The .amb file format was proposed and defined by Richard Dobson in 2001, based on Microsoft's WAVE_FORMAT_EXTENSIBLE amendment to the WAV audio file format. It mandates the use of Furse-Malham encoding.

From its parent, it inherits a maximum file size of 4GB, which is a serious limitation for live recording in higher orders.

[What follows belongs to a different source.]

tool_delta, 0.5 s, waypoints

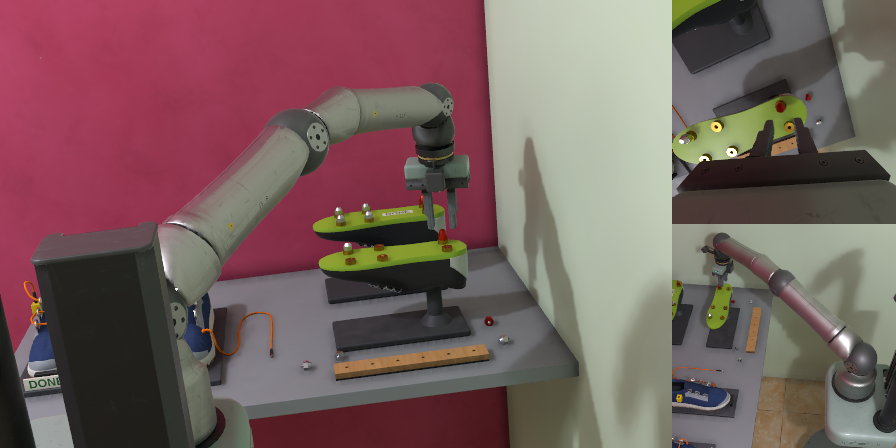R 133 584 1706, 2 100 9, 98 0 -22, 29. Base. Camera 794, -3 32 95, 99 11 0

.amb Files are distinguished from other multichannel content by their suffix and by setting the file subtype Globally Unique Identifier in their header data to either of the following values:
- SUBTYPE_AMBISONIC_B_FORMAT_PCM {00000001-0721-11d3-8644-C8C1CA000000} for integer samples, or
- SUBTYPE_AMBISONIC_B_FORMAT_IEEE_FLOAT {00000003-0721-11d3-8644-C8C1CA000000} for floating point.
The definition mandates that the WAVE_EX dwChannelMask must be set to zero. Furthermore, it recommends that the file should contain a PEAK chunk, containing the value and position of the highest sample in each channel.

The channels within an .amb file are interleaved, and any unused channels are omitted. This makes it possible to identify traditional #H#P mixed-order content by the number of channels present, as per the following table:

.amb to B-format channel mapping
| No of chns | Order |  | Description | Layout of components |
| horiz. | vert. |
| 1 | 0 | 0 | mono | $W$ |
| 2 | 1⁄2 | 0 | M/S stereo | $WY$ |
| 3 | 1 | 0 | first-order horizontal | $WXY$ |
| 4 | 1 | 1 | first-order full-sphere | $WXYZ$ |
| 5 | 2 | 0 | second-order horizontal | $WXYUV$ |
| 6 | 2 | 1 | second-order horizontal, first-order full-sphere | $WXYZUV$ |
| 7 | 3 | 0 | third-order horizontal | $WXYUVPQ$ |
| 8 | 3 | 1 | third-order horizontal, first-order full sphere | $WXYZVUPQ$ |
| 9 | 2 | 2 | second-order full-sphere | $WXYZRSTUV$ |
| 11 | 3 | 2 | third-order horizontal, second-order full sphere | $WXYZRSTUVPQ$ |
| 16 | 3 | 3 | third-order full sphere | $WXYZRSTUVKLMNOPQ$ |

The free and open source C library libsndfile has included .amb support since 2007.

Dobson's format has been instrumental in making native Ambisonic content easily accessible to enthusiasts, and to pave the way for research and deployment of Higher-order Ambisonics. While it cannot scale any further than third order and does not accommodate #H#V mixed order sets, its capabilities are more than sufficient for most Ambisonic content in existence today, and backwards-compatibility to .amb is an important feature of any real-world Ambisonic workflow.

=== AmbiX ===
AmbiX adopts Apple's Core Audio Format or .caf. It scales to arbitrarily high orders and has no practically relevant limitation of file size.
AmbiX files contain linear PCM data with word lengths of 16, 24, or 32 bit fixed point, or 32 or 64 bit float, at any sample rate valid for .caf. It uses ACN channel ordering with SN3D normalisation.

The basic format of AmbiX mandates a complete full-sphere signal set, the order of which can be uniquely and trivially deduced from the number of channels. Only the minimum header information required by the .caf specification are present and no other metadata is included.

The extended format is marked by the presence of a User-Defined Chunk with the UUID
1AD318C3-00E5-5576-BE2D-0DCA2460BC89.
(The original specifications used , which is an invalid UUID
).
Additionally, the header now contains an adaptor matrix of coefficients, which needs to be applied to the data streams before they can be played back. This matrix provides a generic way of mapping payloads in any previous format and any mix of orders to canonical periphony, ACN ordering and SN3D normalisation. Theoretically, it can even accommodate sound fields that span only subsets of the sphere.

AmbiX was originally proposed at the Ambisonic Symposium 2011, building upon previous work by Travis and Chapman et al.